Потом я еще понял вдруг, что когда-то, не так давно, писал об этом и не досказал главного. Я бросился искать тот файл, но запутался в названиях и датах. Спрашивать у Семманта было бесполезно. Где мой блокнот, где моя гелиевая ручка? Грег Маккейн, это не про тебя. Не совсем про тебя, не совсем…
Я придумал это сам, и я знал: так будет. Будет, измучит, станет чем-то потом – наверное, невыносимым до судорог. Но и это предрешено, неизбежно. Что бы ни случилось, я не хотел бояться.
«Он слишком мной болен – пусть это пройдет у него само», – вспомнились мне слова Лидии. Он был смешон мне – тот, у которого это проходит само. Мне даже не хотелось увидеть его портрет. В тот миг я мечтал быть болен вечно. Неизлечим.
Глава 14
После мы виделись еще два раза – предвкушая, оттягивая близость. Я прожил неделю в изматывающем ожидании. Воображение не давало покоя – новая жизнь мерещилась совсем рядом. Я хотел ее и ее страшился, химеры, позабытые было, вновь прятались в углах и за шторами.
Даже Семманту я почти не уделял времени. Не знаю, обижался ли он, и вообще, способен ли он на обиду. Быть может и ему было не до меня – на финансовых рынках начался спад. Все усилия робота уходили на то, чтобы не потерять слишком много. Компании разорялись, индексы шли вниз. Тоска и растерянность охватили мир, а с ними – раскаяние, лицемерный стыд. Как у воображаемого алтаря, вчерашние победители спешили стать на колени. Упасть лицом в каменные плиты, признать свою жадность, вымолить шанс на прощение. Это было смешно – даже в воображении с ними не было бога. Однако же, никто не смеялся.

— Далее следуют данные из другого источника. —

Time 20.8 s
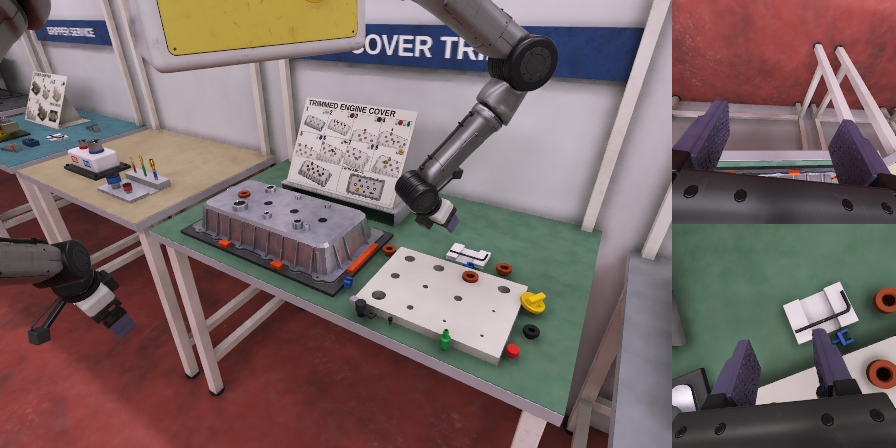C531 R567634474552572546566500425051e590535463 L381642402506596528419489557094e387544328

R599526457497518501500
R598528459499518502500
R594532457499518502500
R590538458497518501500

Бессмысленность биржевой суеты угнетала меня больше, чем когда-либо. Встреча с Лидией перетасовала акценты. Ни удачные сделки, ни потери денег не казались теперь событиями, о которых стоит думать. Конечно, пока этих денег оставалось еще достаточно.
Наконец, как-то утром раздался ее звонок. Я почувствовал что-то – еще до того, как услышал голос. Дрожь пронзила меня, будто циновка из Лаоса вновь выпустила свои иглы.
Я покончила с ним, вообще! – сказала она. Потом усмехнулась моему молчанию: – Ты я вижу не рад? – И добавила: – Ну ладно, хватит, приезжай скорее.
И я собрался в мгновение ока и помчался к ней, не медля ни минуты. Я подгонял таксиста, ленивейшего из возниц, ерзал на заднем сиденье, проникался ненавистью к светофорам. Не дожидаясь лифта, я взбежал на третий этаж, ворвался к Лидии, сжал ее в объятиях. И она ответила, мы бросились друг на друга, но – по зловредному капризу небес – у нас ничего не вышло. У меня не вышло – и я был безутешен. Возбуждение, не покидавшее меня все дни, вдруг обмануло само себя.
Лидия, как могла, пыталась мне помочь, но все становилось лишь хуже. Мы открыли вино, пытались вести себя как ни в чем ни бывало, плохо соображая, что делаем, и что вообще происходит. Нас словно поместили в самый центр мелодрамы, снятой по сценарию какого-то недоумка. Мы говорили чужие слова, делали странные жесты, смеялись невпопад. Я жаждал новой попытки, но она теперь медлила, не даваясь мне в руки. Право же, трудно было ее винить.
Затем мы оказались-таки в постели, и все наконец вышло как нужно. Лидия впивалась в меня ногтями, судороги сотрясали ее тело. После, с долгим счастливым вздохом, она откинулась на подушки и прошептала, улыбаясь: – Ты ж почти не двигался, почему мне было так хорошо?